Mas havia uma mentalidade clara:

  • Crescimento é obrigatório.

  • Organização vem junto.

  • Processos não substituem cultura.

  • Cultura sustenta execução.

Muitos empreendedores travam porque querem estar “prontos” antes de crescer.

Outros crescem sem estrutura e quebram.

O equilíbrio está em crescer com disciplina.


4. Cultura não é frase na parede — é modo operacional

Uma das viradas mais importantes aconteceu quando 50% do time precisou ser desligado por desalinhamento cultural.

Ali nasceu uma consciência:

Cultura não é missão, visão e valores decorativos.

Cultura é o filtro de decisões.

Na Tallos, cultura significava:

  • Transparência real

  • Protagonismo

  • Ser “desenrolado”

  • Tomar responsabilidade


E a regra era simples:

O fundador precisa ser o maior exemplo da cultura.


Se a liderança não vive os valores, a cultura morre.

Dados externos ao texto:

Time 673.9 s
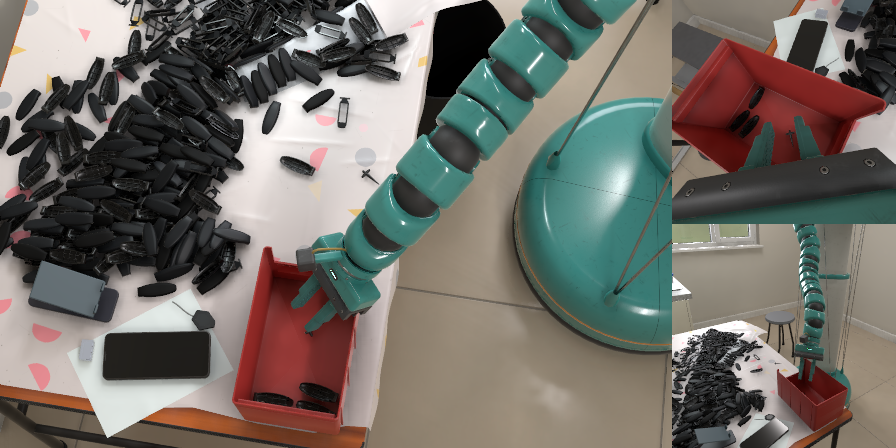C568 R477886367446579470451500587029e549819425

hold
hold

E quando a empresa cresce e o fundador não está mais em todos os lugares,

a cultura vira o “modo automático” da organização.

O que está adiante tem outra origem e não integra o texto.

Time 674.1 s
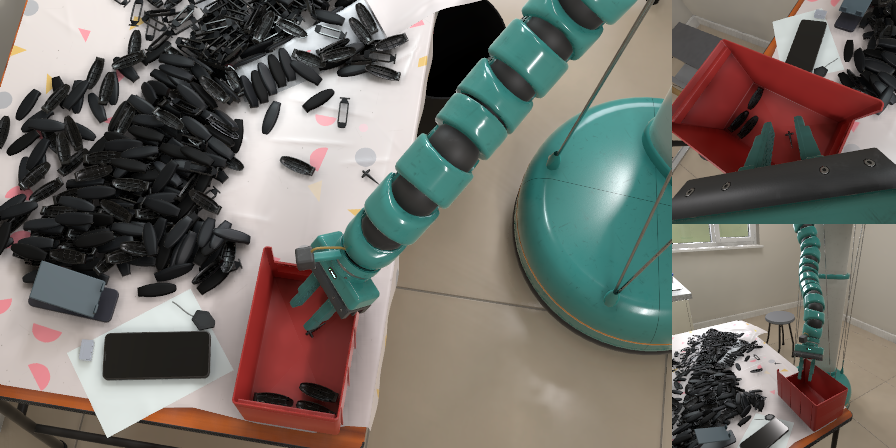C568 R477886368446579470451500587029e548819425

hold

5. Bootstrap com disciplina vale mais que dinheiro mal usado


A Tallos cresceu praticamente bootstrap.

Sem grandes rodadas.

Sem capital agressivo de fundo internacional.


Isso trouxe duas vantagens estratégicas:

  1. Crescimento saudável

  2. Alta participação dos fundadores


Mas trouxe também uma responsabilidade enorme:

disciplina financeira.

Mesmo com lucro alto, o dinheiro era reinvestido.

Não houve antecipação de luxo.

Não houve elevação abrupta de padrão de vida.

Porque havia clareza sobre retorno de capital:

Cada real investido na empresa gerava muito mais retorno do que qualquer ativo de consumo.

Essa mentalidade foi determinante para o exit.


6. Timing é tão importante quanto execução


Um dos movimentos mais inteligentes da trajetória foi a venda em momento estratégico.

O mercado começava a inflar com diversas plataformas de WhatsApp.

Concorrentes levantavam centenas de milhões de dólares.

O risco de commoditização aumentava.


A decisão foi racional:

  • Ou viraríamos commodity.

  • Ou alguém grande consolidaria o mercado.

  • Ou precisaríamos de capital pesado para competir.

A RD Station precisava de uma tese conversacional.

A Tallos precisava de um parceiro estratégico.

Foi o encontro perfeito de timing e propósito.


O deal foi estruturado de forma trancheada:

  • Parte comprada em 2022

  • Parte final em 2024

  • Crescimento acelerado no período


Resultado: exit de nove dígitos.

Mas mais importante que o valor foi o cumprimento da visão original:

ser a maior plataforma do segmento.


7. Vender não é abandonar — é concluir ciclo


Um dos pontos mais humanos da história é o desligamento emocional.

Construir algo do zero gera identidade.

Gera pertencimento.

Gera apego.

Sair é difícil.

Mas maturidade empreendedora envolve entender:

Tão importante quanto começar um ciclo é saber encerrá-lo.

A Tallos foi um grande feito.

Mas não define 100% da identidade do fundador.

Empreender é criar ciclos.

Não se prender a eles.


8. Propósito não é discurso — é motor de performance

Durante o crescimento, havia um discurso recorrente:


Cada cliente que cresce gera empregos.

Cada contrato fechado impacta famílias.

Cada expansão de time muda realidades.

Esse tipo de narrativa cria pertencimento.

Empresas movidas apenas por meta financeira esgotam.

Empresas movidas por propósito engajam.

E quando o propósito é real, o dinheiro vira consequência.


9. O que realmente sustenta crescimento

Se fosse necessário resumir os pilares da trajetória, seriam:

  • Visão grande desde o início

  • Escolha estratégica de mercado

  • Cultura forte e vivida

  • Controle rigoroso de números

  • Crescimento previsível

  • Disciplina de reinvestimento

  • Leitura de timing de mercado

  • Fé e convicção interna

Nada disso é glamouroso.

Mas tudo isso é estrutural.


10. A maior lição


O empreendedorismo não é sobre ficar rico.

É sobre construir algo que impacta pessoas.

É sobre gerar empregos.

É sobre resolver problemas reais.

É sobre transformar realidades.

E, quando isso é feito com disciplina e propósito,

a prosperidade vem como consequência.